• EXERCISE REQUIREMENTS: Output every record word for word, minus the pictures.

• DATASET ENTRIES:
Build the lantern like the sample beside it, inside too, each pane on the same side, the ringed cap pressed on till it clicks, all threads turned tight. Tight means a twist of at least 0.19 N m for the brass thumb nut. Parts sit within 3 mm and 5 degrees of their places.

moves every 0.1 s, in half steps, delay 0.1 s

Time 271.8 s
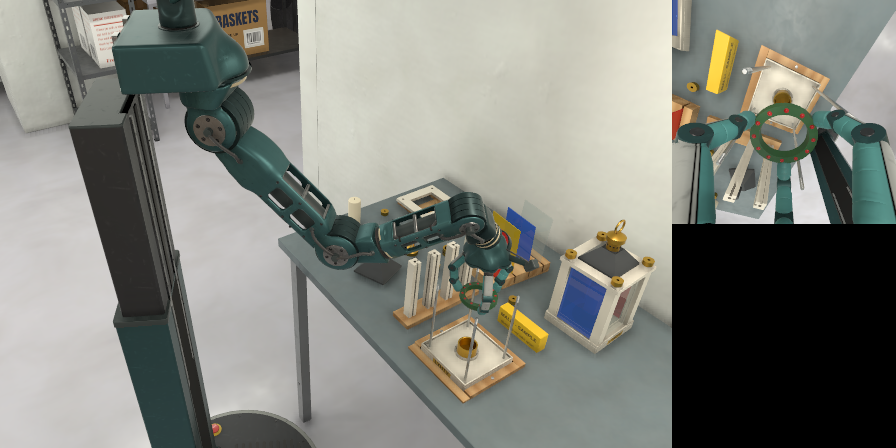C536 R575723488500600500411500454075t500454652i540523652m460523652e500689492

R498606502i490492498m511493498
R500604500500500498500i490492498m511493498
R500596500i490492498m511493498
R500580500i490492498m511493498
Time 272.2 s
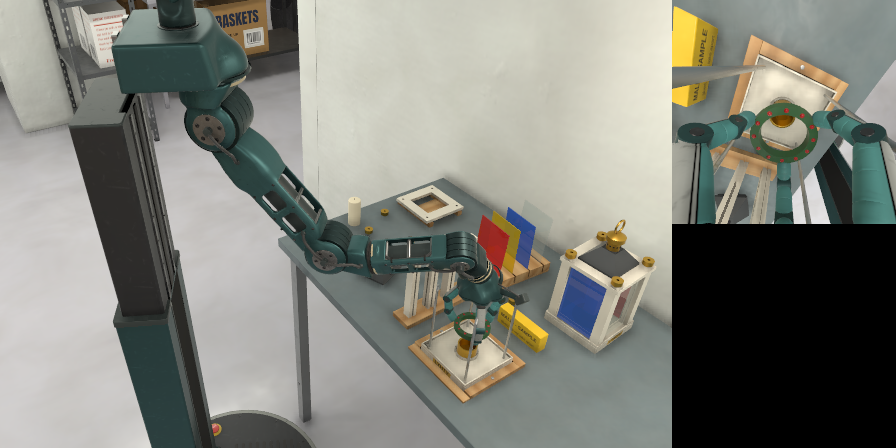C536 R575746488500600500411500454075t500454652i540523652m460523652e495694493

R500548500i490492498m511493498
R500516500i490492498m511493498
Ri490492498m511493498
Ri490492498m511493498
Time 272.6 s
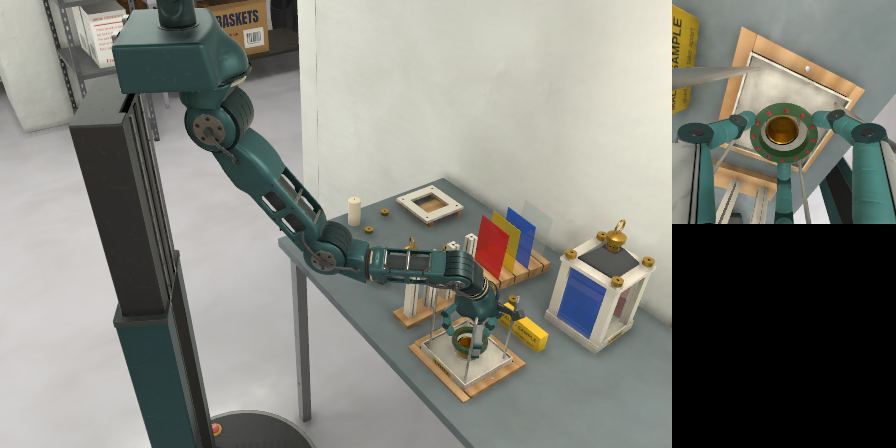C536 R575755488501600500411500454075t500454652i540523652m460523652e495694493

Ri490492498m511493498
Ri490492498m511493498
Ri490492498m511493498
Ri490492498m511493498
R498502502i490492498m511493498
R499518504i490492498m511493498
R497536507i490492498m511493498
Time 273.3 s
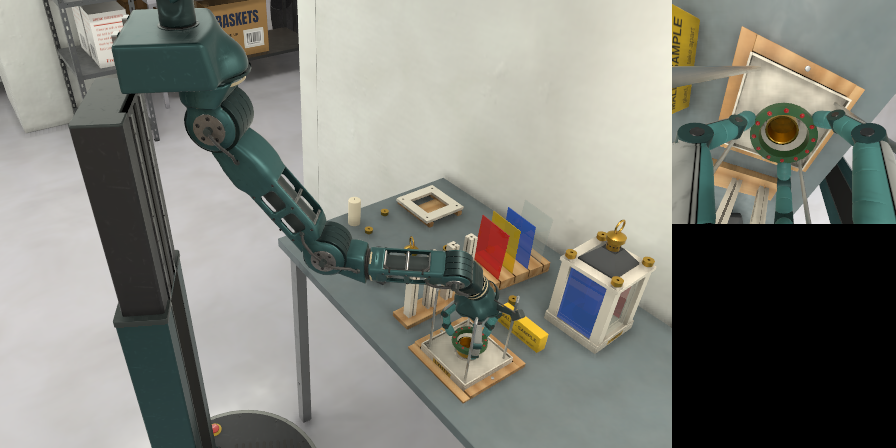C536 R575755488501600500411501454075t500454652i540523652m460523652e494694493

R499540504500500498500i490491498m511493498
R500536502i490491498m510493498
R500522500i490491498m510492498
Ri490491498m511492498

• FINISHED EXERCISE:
Build the lantern like the sample beside it, inside too, each pane on the same side, the ringed cap pressed on till it clicks, all threads turned tight. Tight means a twist of at least 0.19 N m for the brass thumb nut. Parts sit within 3 mm and 5 degrees of their places.

moves every 0.1 s, in half steps, delay 0.1 s

Time 271.8 s
C536 R575723488500600500411500454075t500454652i540523652m460523652e500689492

R498606502i490492498m511493498
R500604500500500498500i490492498m511493498
R500596500i490492498m511493498
R500580500i490492498m511493498
Time 272.2 s
C536 R575746488500600500411500454075t500454652i540523652m460523652e495694493

R500548500i490492498m511493498
R500516500i490492498m511493498
Ri490492498m511493498
Ri490492498m511493498
Time 272.6 s
C536 R575755488501600500411500454075t500454652i540523652m460523652e495694493

Ri490492498m511493498
Ri490492498m511493498
Ri490492498m511493498
Ri490492498m511493498
R498502502i490492498m511493498
R499518504i490492498m511493498
R497536507i490492498m511493498
Time 273.3 s
C536 R575755488501600500411501454075t500454652i540523652m460523652e494694493

R499540504500500498500i490491498m511493498
R500536502i490491498m510493498
R500522500i490491498m510492498
Ri490491498m511492498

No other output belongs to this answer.